金沢大学では6月15日、ニコラス・バーカー氏(同大がん進展制御研究所上皮幹細胞研究分野リサーチプロフェッサー)の研究グループと、A-STAR研究所(シンガポール)との共同研究によって、傷ついた胃の修復・再生に必要な組織幹細胞を発見し、これらの幹細胞でがん遺伝子が働くために胃がんが発生するというメカニズムを突き止めたと発表した。
同研究成果は「Nature Cell Biology」(電子版)に掲載されている。
今回、同研究グループでは、大腸、小腸、子宮など、複数の組織の幹細胞で発現する「Lgr5」遺伝子に着目。この「Lgr5」遺伝子が発現する細胞(『Lgr5陽性細胞』)を、緑色蛍光タンパク質を用いて可視化できるようなモデルマウスを作成し、そのモデルマウスによって詳細を解析したところ、胃体部にも『Lgr5陽性細胞』が存在していることが分かったという。
これらの『Lgr5陽性細胞』は、傷害が起こった時に「Wntシグナル」という発がんにも関連するタンパク質のネットワークに依存して盛んに分裂。胃組織を形作る全ての細胞を産み出しており、傷ついた胃を修復する役割を担うことが判明した。
一方で、これらの幹細胞を除去すると、胃の組織構造はうまく再生されず、また、これらの『Lgr5陽性幹細胞』において、がん遺伝子を働かせると胃がんが発生することも分かったという。

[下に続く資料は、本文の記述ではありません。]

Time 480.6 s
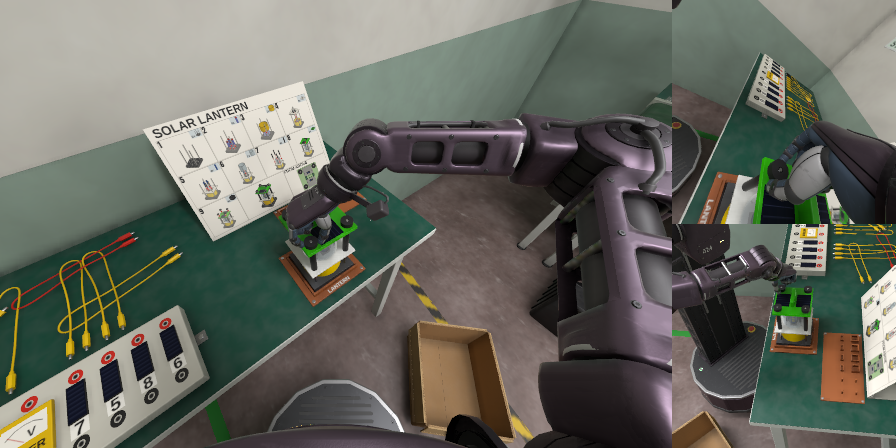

ヒトの胃がんでは、実際に「Lgr5遺伝子」が発現することが分かっている。今回の研究成果からは、傷ついた胃を修復・再生するのに必要な組織幹細胞『Lgr5陽性細胞』が、一歩間違うと発がんの原因となる「がん幹細胞」に変化してしまうことを示唆するものだ。
同研究グループでは、今回の研究を発展させて、胃がんの根本的な治療法や効果的な抗がん剤の開発につなげることに期待したいとしている。